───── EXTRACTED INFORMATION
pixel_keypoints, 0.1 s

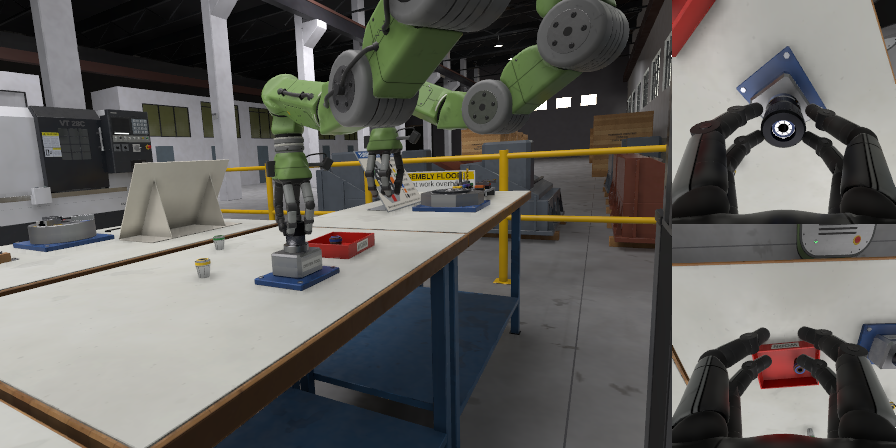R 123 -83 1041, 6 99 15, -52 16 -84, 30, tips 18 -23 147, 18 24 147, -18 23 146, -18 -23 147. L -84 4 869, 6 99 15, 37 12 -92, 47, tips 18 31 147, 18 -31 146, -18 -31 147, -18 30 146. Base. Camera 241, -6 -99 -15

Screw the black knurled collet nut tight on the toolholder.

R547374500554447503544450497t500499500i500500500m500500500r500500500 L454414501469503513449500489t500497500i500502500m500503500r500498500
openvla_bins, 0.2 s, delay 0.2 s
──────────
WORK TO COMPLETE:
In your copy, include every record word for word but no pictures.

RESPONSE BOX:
pixel_keypoints, 0.1 s

R 123 -83 1041, 6 99 15, -52 16 -84, 30, tips 18 -23 147, 18 24 147, -18 23 146, -18 -23 147. L -84 4 869, 6 99 15, 37 12 -92, 47, tips 18 31 147, 18 -31 146, -18 -31 147, -18 30 146. Base. Camera 241, -6 -99 -15

Screw the black knurled collet nut tight on the toolholder.

R547374500554447503544450497t500499500i500500500m500500500r500500500 L454414501469503513449500489t500497500i500502500m500503500r500498500
openvla_bins, 0.2 s, delay 0.2 s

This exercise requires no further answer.